As we were establishing the contracts, logistics and relevant approvals for the research, the narrative around long-Covid was gaining momentum nationally and internationally and we knew that our research would be an important part of informing the global response. I discussed with Dr Ruth Ashton, Lecturer in Exercise Physiology at the University of Derby, about the importance of the lived experience and we made a joint decision to include a patient diary. This would allow patients the opportunity to record their experience of living with Covid-19 and this might turn out to be a really important inclusion given the broad challenges that patients are experiencing and how widely this has been covered in the media. Ruth and I are very much on the same page about most things and this provided a great basis to develop a strong research team, which has increased massively in the months since we launched this and other projects. While the procedural part of our research was still ongoing, a Masters (now PhD) student of mine and Ruth’s launched a survey investigating the pre-Covid-19 physical activity status and the impact this had on patients’ outcomes, which introduced us to Lindsay Skipper, a musculoskeletal and obstetric and physiotherapist and a long-Covid patient from Sussex, who had previously lived and worked in Derby. In our discussions with Lindsay, it became very apparent that the lived experience and patient voice were going to be central to unravelling this complex picture but the opportunity to raise her concerns was muted at several junctions. As a result, we worked closely with Lindsay and her impressive network to develop a survey that captured the lived experience of Covid-19 and also long-Covid.The survey was launched in autumn 2021 and received almost 200 responses, but more importantly, provided us with hundreds of pages of data that articulated the complex and often unique challenges that patients are facing. What is most evident is that long-Covid patients feel ignored and disregarded in healthcare settings and that they need a bespoke screening process and support pathway that will address their issues – because, despite some suggestions, no single approach will resolve long-Covid.

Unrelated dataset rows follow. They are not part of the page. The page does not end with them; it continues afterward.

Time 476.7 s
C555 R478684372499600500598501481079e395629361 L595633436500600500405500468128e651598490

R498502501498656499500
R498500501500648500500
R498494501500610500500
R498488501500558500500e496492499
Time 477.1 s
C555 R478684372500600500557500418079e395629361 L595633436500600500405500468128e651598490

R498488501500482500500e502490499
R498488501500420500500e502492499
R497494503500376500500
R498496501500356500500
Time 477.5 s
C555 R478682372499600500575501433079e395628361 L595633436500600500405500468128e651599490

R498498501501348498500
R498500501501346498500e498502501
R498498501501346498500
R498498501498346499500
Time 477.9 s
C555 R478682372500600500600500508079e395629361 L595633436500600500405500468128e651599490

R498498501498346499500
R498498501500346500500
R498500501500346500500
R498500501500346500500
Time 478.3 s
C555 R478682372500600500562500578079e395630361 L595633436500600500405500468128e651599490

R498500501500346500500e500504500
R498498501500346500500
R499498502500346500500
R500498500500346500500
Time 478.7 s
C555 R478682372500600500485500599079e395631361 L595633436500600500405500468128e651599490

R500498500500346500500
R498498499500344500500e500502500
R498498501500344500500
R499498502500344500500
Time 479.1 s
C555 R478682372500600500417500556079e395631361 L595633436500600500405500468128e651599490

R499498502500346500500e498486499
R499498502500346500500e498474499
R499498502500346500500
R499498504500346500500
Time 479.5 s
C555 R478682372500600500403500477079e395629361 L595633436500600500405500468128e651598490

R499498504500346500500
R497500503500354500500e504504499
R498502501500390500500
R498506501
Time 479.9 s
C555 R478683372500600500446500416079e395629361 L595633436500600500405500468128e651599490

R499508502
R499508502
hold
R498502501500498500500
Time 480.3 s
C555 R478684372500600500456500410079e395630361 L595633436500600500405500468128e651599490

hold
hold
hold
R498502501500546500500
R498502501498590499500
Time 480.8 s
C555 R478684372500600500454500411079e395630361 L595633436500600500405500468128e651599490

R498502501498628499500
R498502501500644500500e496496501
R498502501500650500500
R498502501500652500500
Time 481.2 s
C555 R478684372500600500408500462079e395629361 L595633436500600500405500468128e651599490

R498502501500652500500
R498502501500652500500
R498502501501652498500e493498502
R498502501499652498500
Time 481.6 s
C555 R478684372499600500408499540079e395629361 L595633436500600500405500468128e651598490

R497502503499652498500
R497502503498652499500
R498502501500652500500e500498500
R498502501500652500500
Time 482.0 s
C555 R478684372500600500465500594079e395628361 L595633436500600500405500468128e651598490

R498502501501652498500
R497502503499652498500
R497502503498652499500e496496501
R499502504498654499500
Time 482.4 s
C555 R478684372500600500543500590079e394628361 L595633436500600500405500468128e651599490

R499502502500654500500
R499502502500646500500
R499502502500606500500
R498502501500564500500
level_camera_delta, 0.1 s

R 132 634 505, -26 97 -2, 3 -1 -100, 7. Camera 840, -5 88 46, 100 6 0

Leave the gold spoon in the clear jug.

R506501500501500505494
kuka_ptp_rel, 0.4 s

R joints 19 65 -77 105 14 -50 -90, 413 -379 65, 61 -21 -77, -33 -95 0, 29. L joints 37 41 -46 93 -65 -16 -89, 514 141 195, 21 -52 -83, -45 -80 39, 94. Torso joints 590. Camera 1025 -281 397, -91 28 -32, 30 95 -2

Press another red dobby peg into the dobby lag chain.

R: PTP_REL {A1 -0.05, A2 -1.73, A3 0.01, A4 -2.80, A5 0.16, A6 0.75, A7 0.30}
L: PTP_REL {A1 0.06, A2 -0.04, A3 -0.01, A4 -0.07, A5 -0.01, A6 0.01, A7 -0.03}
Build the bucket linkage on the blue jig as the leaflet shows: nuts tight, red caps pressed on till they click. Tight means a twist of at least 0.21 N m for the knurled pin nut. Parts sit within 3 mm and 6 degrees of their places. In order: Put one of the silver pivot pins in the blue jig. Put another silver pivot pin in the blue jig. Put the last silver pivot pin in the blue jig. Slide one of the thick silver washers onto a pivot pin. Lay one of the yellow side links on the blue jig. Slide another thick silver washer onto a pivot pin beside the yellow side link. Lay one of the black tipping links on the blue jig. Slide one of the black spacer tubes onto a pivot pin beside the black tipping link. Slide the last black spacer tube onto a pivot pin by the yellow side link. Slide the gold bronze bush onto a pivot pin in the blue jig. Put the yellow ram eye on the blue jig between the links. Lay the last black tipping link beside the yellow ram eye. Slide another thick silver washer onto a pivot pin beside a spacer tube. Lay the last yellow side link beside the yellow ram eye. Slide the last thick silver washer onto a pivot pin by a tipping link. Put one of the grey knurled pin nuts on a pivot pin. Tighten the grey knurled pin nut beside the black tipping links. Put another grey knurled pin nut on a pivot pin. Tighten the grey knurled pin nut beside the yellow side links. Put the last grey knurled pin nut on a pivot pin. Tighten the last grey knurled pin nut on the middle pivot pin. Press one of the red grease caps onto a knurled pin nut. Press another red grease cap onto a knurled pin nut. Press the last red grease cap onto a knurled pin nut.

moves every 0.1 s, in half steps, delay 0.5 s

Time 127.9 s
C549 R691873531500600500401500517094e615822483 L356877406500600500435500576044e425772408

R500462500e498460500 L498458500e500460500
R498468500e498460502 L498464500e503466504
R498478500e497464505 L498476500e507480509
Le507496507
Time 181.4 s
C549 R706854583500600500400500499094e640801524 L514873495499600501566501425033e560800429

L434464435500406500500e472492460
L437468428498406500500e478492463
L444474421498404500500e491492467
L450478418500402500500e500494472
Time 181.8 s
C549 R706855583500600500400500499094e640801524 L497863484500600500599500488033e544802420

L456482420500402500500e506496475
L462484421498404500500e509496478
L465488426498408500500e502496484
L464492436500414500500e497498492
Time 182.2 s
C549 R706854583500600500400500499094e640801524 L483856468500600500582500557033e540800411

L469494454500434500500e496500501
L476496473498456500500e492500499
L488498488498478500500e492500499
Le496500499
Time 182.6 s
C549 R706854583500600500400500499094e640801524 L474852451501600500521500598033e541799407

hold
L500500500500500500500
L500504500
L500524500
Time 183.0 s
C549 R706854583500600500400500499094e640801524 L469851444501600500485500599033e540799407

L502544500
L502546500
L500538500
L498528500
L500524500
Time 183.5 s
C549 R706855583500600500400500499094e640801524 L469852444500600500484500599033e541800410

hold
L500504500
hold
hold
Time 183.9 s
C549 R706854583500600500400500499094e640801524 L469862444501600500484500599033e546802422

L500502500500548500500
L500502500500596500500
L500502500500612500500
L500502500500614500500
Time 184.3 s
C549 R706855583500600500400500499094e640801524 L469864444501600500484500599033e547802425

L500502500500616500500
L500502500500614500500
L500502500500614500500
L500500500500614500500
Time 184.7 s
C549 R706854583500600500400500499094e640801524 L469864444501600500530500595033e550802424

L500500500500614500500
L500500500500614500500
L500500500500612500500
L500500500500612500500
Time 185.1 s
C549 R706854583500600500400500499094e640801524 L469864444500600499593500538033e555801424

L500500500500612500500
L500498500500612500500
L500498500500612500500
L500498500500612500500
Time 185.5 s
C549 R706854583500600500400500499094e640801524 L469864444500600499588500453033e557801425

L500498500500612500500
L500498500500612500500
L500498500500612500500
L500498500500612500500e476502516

As we continue to develop our understanding and consolidate the data we are collecting as part of our active research projects, we have worked hard to establish an international network of clinicians, patients, healthcare workers and scientists that share a consensus of needing to understand the issues entirely to develop the most effective support mechanisms. This will likely take some time, but Covid-19 and long-Covid continue to present us with an unprecedented, multi-system complex picture that will need bespoke support pathways. These will need to consist of clinical and non-clinical collaborations, bespoke screening tools and address each patient as an individual (I call this the buffet approach, where you get what you need when you need it).
As we surpass the second anniversary of the first UK lockdown, we continue to work tirelessly to increase the understanding via active projects, but also in the formulation of a stakeholder group who will be actively involved in the development and implementation of long-Covid support service in months ahead (I wish it was now).
Acknowledging that this week is healthcare science week, we as a research group would like to thank all healthcare workers and scientists for their continued and tireless work over the past few years. We are still faced with longstanding issues and the pandemic is not over, but your continued efforts are inspirational and TOGETHER, we will find a way to support the patients we serve.